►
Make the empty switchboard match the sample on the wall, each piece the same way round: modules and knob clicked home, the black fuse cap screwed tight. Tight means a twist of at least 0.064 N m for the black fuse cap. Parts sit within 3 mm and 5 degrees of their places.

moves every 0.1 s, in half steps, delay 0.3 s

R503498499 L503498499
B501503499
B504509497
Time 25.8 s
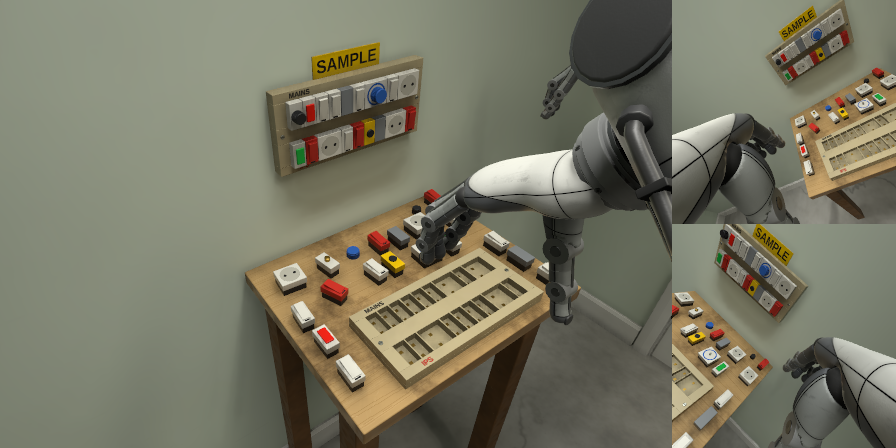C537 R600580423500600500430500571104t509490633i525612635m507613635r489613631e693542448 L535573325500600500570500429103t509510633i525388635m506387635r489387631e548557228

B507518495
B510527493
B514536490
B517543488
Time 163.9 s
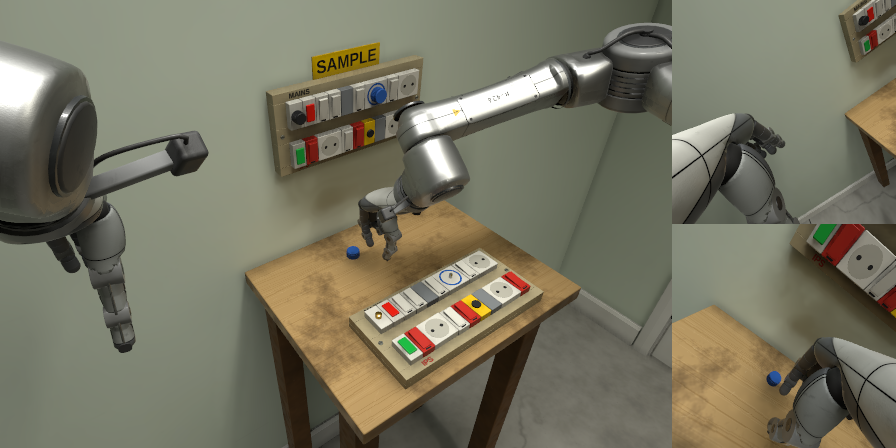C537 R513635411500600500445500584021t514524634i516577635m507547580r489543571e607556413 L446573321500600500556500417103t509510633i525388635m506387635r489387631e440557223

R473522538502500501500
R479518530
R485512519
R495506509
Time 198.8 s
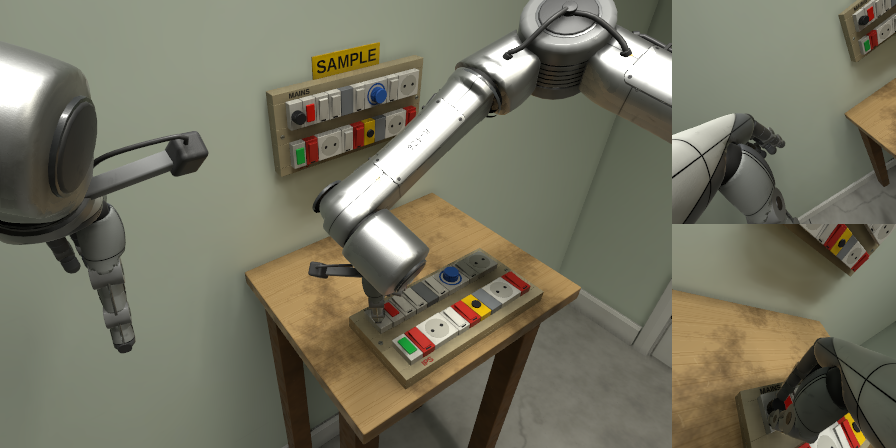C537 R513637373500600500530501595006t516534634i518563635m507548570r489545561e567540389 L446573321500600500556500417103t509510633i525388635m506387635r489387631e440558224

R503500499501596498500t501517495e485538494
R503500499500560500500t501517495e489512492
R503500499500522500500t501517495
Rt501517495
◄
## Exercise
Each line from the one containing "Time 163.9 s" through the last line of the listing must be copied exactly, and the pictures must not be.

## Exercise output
Time 163.9 s
C537 R513635411500600500445500584021t514524634i516577635m507547580r489543571e607556413 L446573321500600500556500417103t509510633i525388635m506387635r489387631e440557223

R473522538502500501500
R479518530
R485512519
R495506509
Time 198.8 s
C537 R513637373500600500530501595006t516534634i518563635m507548570r489545561e567540389 L446573321500600500556500417103t509510633i525388635m506387635r489387631e440558224

R503500499501596498500t501517495e485538494
R503500499500560500500t501517495e489512492
R503500499500522500500t501517495
Rt501517495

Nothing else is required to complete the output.